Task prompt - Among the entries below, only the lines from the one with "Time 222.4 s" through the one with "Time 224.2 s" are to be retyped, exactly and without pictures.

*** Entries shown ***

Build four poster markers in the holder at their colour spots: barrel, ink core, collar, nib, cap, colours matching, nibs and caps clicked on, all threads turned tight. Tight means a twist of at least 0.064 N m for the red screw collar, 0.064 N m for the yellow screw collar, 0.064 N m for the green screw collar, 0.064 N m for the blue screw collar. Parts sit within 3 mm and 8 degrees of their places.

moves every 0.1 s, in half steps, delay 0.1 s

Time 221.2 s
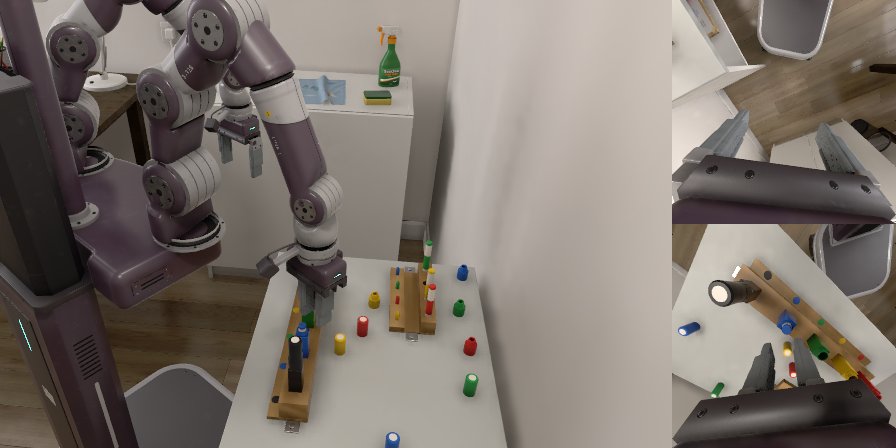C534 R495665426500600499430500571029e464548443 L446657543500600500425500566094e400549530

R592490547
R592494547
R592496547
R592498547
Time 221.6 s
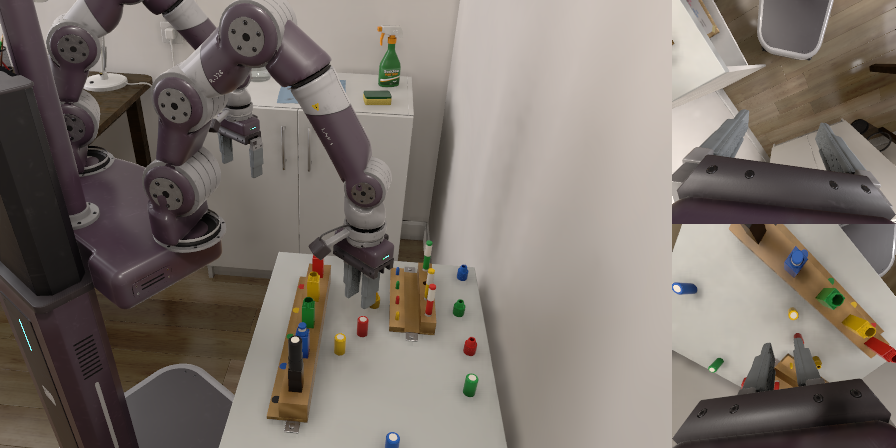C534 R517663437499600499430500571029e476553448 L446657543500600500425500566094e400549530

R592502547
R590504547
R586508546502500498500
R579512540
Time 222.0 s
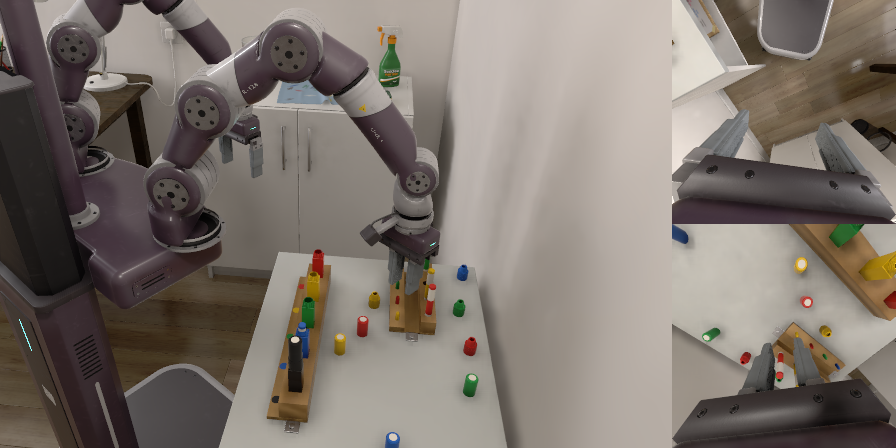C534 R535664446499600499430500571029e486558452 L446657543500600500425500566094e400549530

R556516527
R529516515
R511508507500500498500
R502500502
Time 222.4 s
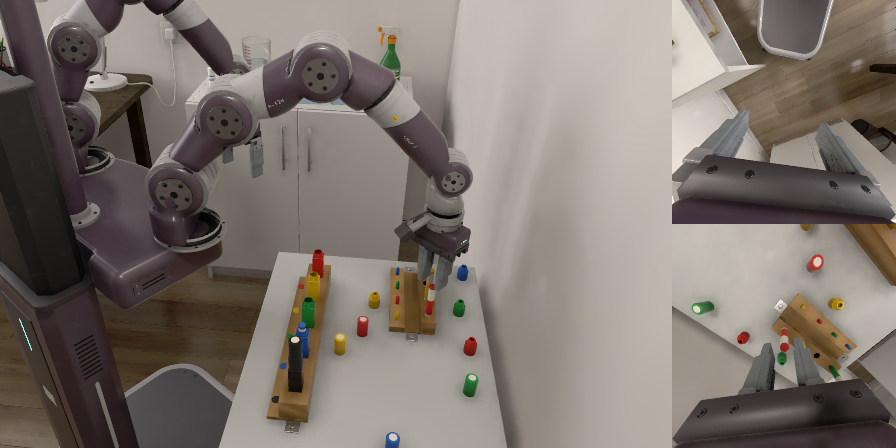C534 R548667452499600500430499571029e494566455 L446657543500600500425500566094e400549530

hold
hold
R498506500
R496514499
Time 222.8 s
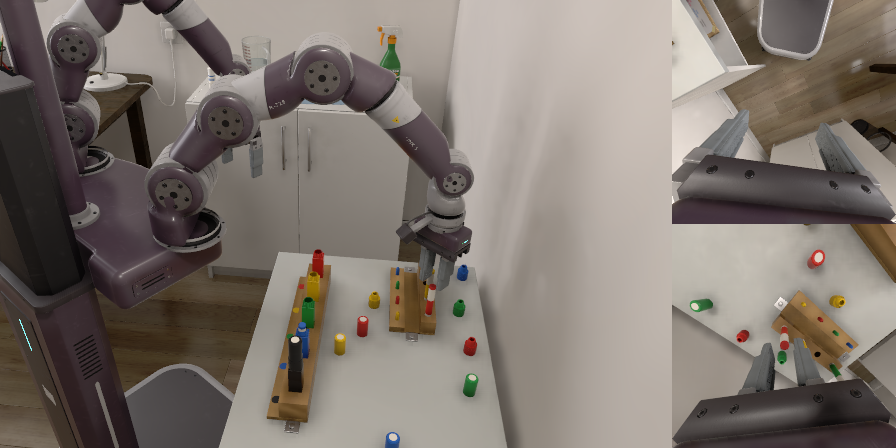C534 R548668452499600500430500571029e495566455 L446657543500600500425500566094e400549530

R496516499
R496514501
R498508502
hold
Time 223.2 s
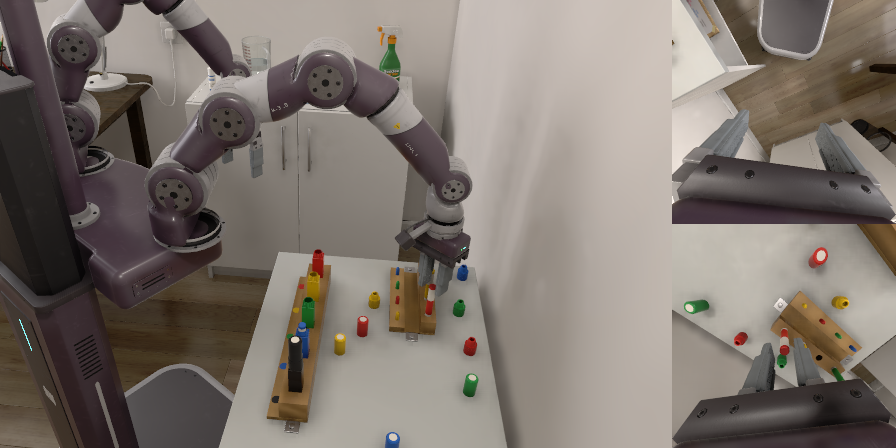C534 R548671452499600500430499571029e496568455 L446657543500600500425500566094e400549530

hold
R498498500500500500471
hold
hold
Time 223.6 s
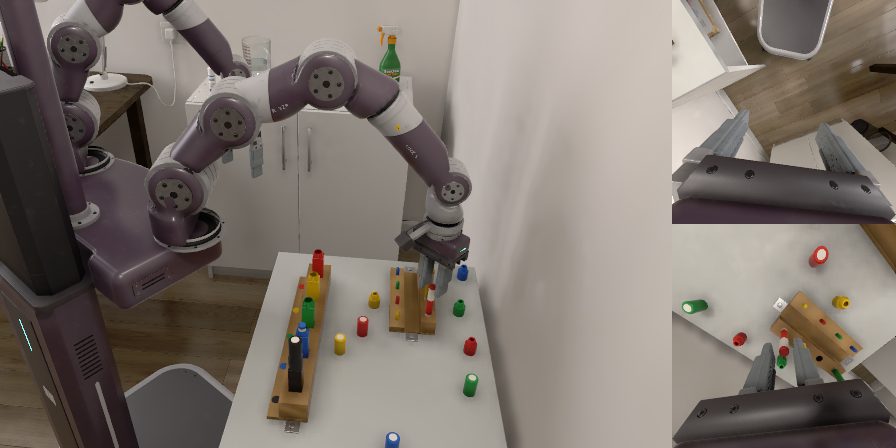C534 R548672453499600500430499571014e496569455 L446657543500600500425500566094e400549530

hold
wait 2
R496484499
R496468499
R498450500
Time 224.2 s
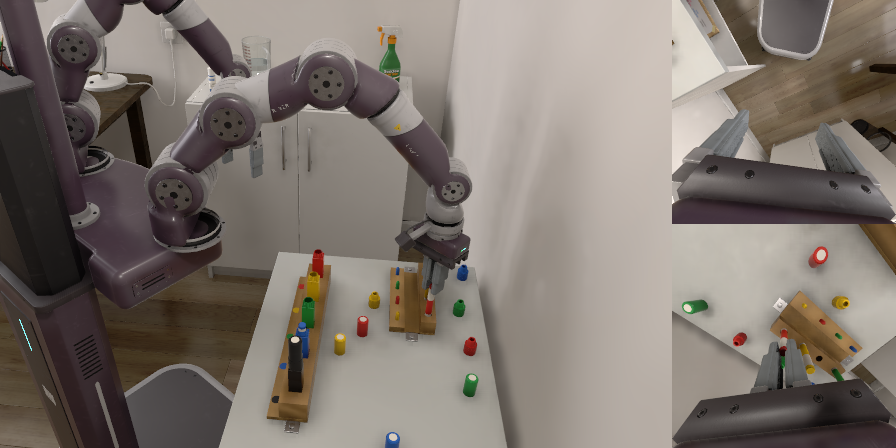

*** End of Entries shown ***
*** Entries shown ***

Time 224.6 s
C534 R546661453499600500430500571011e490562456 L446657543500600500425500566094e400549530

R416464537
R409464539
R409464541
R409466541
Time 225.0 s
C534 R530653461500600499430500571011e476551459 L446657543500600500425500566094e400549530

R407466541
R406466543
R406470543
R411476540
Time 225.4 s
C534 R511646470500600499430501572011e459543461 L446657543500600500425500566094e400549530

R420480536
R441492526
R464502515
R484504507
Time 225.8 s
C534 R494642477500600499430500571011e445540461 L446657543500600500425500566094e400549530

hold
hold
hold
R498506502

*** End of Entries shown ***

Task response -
Time 222.4 s
C534 R548667452499600500430499571029e494566455 L446657543500600500425500566094e400549530

hold
hold
R498506500
R496514499
Time 222.8 s
C534 R548668452499600500430500571029e495566455 L446657543500600500425500566094e400549530

R496516499
R496514501
R498508502
hold
Time 223.2 s
C534 R548671452499600500430499571029e496568455 L446657543500600500425500566094e400549530

hold
R498498500500500500471
hold
hold
Time 223.6 s
C534 R548672453499600500430499571014e496569455 L446657543500600500425500566094e400549530

hold
wait 2
R496484499
R496468499
R498450500
Time 224.2 s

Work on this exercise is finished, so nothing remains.